Silk fibroin has become increasingly popular as a biomaterial toward a range of tissue engineering applications due to its favorable biological properties and ease of processing into diverse material formats offering a great degree of control over its physical and biological features,⁵ making it a particularly promising material toward in situ tissue engineering approaches. One of the distinguishing features of silk fibroin is the ability to crosslink the protein in aqueous environments via induction of beta-sheet formation in the absence of chemical crosslinkers.⁶ Control over the degree of beta-sheet formation has been optimized via a range of techniques and has become a powerful means of fine tuning the mechanical and degradation properties of silk biomaterials.^7,8 However, hydrogels made via beta-sheet formation tend to be brittle, difficult to handle and slow degrading, limiting cellular remodeling and applications in soft tissue engineering.⁹ More recently, silk hydrogels crosslinked via formation of di-tyrosine bonds have gained considerable attention in the biomaterials field due to their elastomeric nature and favorable biological interactions.^9–11 This approach utilizes the relatively high degree of tyrosine residues in silk fibroin to form di-tyrosine crosslinks using a variety of radical-based chemical, enzymatic, or photo-initiated crosslinking approaches.¹²

Hydrogels are a popular biomaterial format due to their highly hydrated nature mimicking the native extracellular matrix, ability to encapsulate cells, and the ability to perform crosslinking directly at the site of injury.¹³ However, the nanoscale mesh size of hydrogels limits in situ tissue ingrowth and vascularization and restricts the range of cues that can be engineered into hydrogel biomaterials for in situ tissue engineering approaches.¹³ Lyogels (or related cryogels), or ice-templated hydrogels, on the other hand preserve many of the advantageous features of hydrogels, including their highly hydrated nature, while allowing introduction of microscale pores in a tunable manner. Additionally, the more rigid nature of lyogels facilitates sample handling and implantation, compared to hydrogels,¹⁴ while the dry state allows storage and off-the-shelf use. Lyogels are fabricated by freezing and lyophilization of crosslinked hydrogel networks, where the control over ice crystal size and shape dictates the pore morphology. For example, unidirectional freezing allows formation of aligned, elongated ice crystals that when removed result in aligned pores that can facilitate cell and tissue alignment following implantation.^15,16 A few reports of silk based lyogels have been published and it has been demonstrated that the crosslinked nature of the starting protein network results in unique physicochemical properties compared to lyophilized sponges made by lyophilizing uncrosslinked silk solution.^14,16–19 While lyophilized silk sponges have been widely explored and evaluated for applications such as soft tissue,^20–22 intervertebral disc,²³ and cardiovascular tissue^24–26 augmentation and regeneration, platelet production,²⁷ and drug delivery,^28,29 silk lyogels are less well characterized. In particular, the properties of silk lyogels made from di-tyrosine crosslinked silk networks have not been explored to date. The nature and degree of crosslinking play a role in the final material properties,¹⁸ demonstrating the importance of understanding the effect of processing parameters in lyogel formation.

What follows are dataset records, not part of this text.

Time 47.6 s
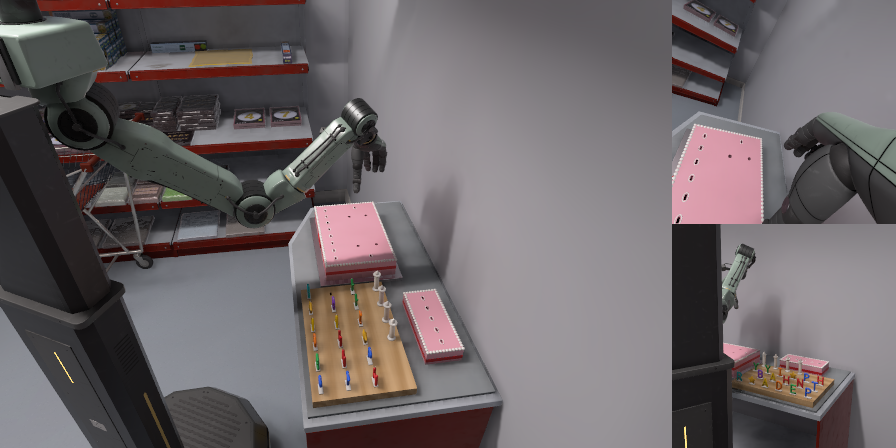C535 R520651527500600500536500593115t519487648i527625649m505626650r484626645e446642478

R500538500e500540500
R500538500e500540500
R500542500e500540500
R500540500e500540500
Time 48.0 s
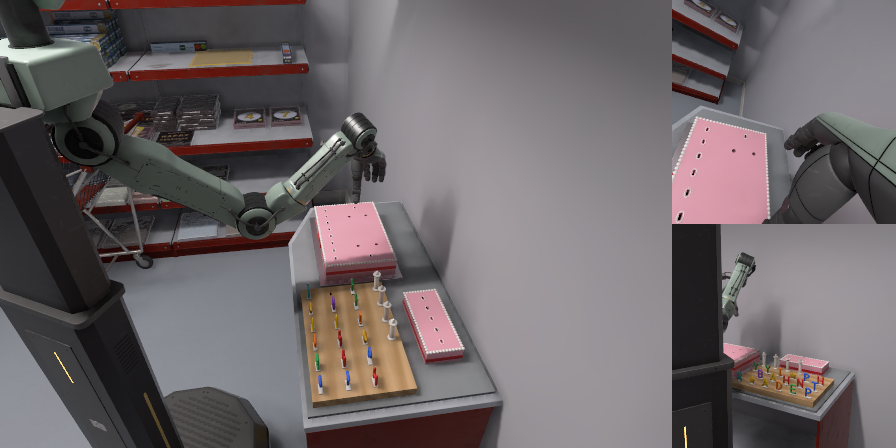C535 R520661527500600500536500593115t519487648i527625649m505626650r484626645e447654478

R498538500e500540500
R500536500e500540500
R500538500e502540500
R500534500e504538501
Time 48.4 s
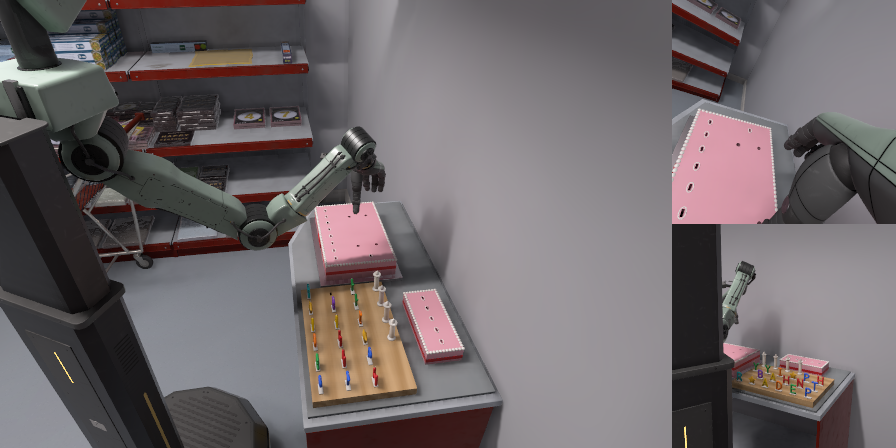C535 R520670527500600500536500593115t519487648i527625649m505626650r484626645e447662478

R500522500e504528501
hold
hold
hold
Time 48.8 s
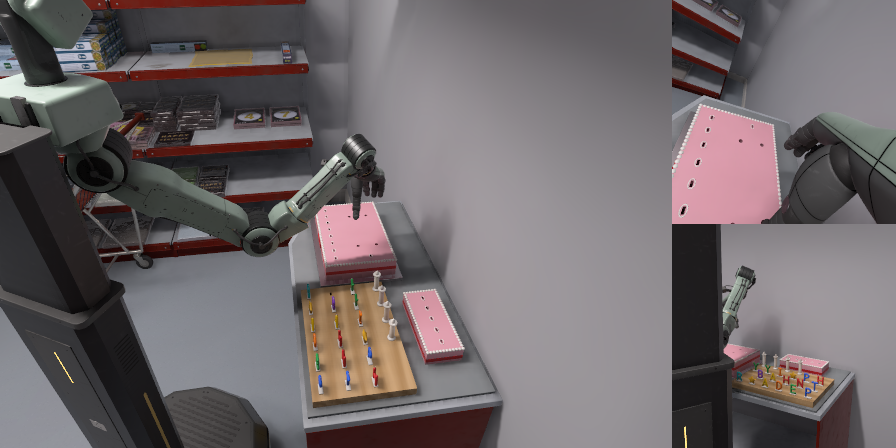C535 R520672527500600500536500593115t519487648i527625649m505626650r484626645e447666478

In this work, we describe the physical and biological properties of silk lyogels made from silk hydrogels crosslinked using photo-initiated di-tyrosine crosslinking (photo-lyogels) as a potential biomaterial for in situ tissue engineering. We describe biofabrication methods for introducing arrays of parallel or interconnected microchannels through the scaffold toward promoting improved cell and tissue infiltration and construct integration in vivo. Microchannels are a well-established architectural feature that is commonly introduced into 3D biomaterials to promote mass transfer, cell migration, and tissue and blood vessel infiltration.⁴ This combinatorial approach to silk lyogel formation has not been explored to date and offers key benefits in material fabrication, including ease and speed of processing allowing formation of intricate microchannel structures in porous 3D biomaterials in the absence of silk protein modification, and distinct physical and mechanical features.

2. Materials and methods

Bombyx mori silk cocoons were obtained from Tajima Shoji Co Ltd (Japan). Female C57BL/6 mice were sourced from Australian Bio Resources (Australia). Human umbilical cord endothelial cells (HUVEC) were sourced from Lonza (Australia). All other reagents were purchased from Sigma-Aldrich unless stated otherwise.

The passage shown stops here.